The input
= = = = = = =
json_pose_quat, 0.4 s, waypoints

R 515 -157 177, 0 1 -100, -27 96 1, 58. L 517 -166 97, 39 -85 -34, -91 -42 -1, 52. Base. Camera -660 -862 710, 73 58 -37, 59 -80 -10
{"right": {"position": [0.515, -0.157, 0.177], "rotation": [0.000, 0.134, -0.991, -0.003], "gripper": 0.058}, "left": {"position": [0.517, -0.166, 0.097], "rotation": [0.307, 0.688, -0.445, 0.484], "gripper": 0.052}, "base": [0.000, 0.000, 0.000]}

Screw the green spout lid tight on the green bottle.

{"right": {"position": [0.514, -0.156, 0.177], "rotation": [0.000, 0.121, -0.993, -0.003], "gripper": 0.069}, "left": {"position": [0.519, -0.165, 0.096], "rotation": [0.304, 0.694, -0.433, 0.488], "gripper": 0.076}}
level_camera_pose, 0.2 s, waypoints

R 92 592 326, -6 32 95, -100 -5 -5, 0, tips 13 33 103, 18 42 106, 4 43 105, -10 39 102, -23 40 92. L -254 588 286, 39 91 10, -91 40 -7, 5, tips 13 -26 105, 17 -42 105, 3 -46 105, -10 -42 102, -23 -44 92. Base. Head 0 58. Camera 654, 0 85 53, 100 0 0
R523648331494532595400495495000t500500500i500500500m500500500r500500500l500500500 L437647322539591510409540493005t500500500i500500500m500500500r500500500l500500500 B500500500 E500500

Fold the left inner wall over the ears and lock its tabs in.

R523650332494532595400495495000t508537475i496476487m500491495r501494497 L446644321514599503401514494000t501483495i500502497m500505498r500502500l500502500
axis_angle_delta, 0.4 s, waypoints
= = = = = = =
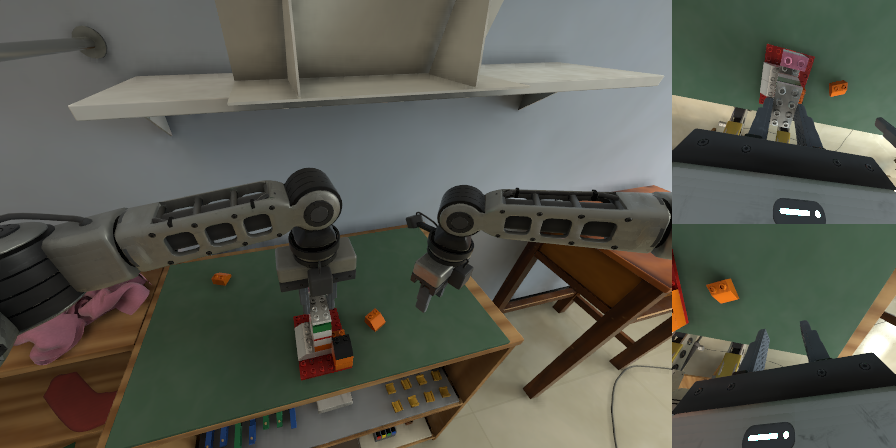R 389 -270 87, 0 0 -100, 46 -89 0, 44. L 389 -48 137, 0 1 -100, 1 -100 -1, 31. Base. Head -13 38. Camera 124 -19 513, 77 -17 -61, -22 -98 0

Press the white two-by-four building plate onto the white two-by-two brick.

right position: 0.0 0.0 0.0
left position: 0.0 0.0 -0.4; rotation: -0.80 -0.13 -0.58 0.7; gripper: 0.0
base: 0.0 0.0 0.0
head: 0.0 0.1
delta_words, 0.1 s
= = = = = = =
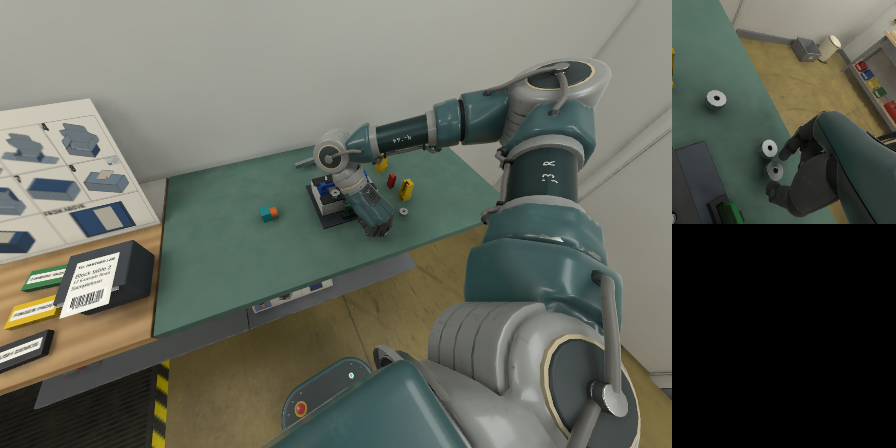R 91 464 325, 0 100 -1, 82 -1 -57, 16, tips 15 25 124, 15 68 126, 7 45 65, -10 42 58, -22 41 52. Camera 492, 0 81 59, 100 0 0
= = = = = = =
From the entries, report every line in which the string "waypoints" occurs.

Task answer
json_pose_quat, 0.4 s, waypoints
level_camera_pose, 0.2 s, waypoints
axis_angle_delta, 0.4 s, waypoints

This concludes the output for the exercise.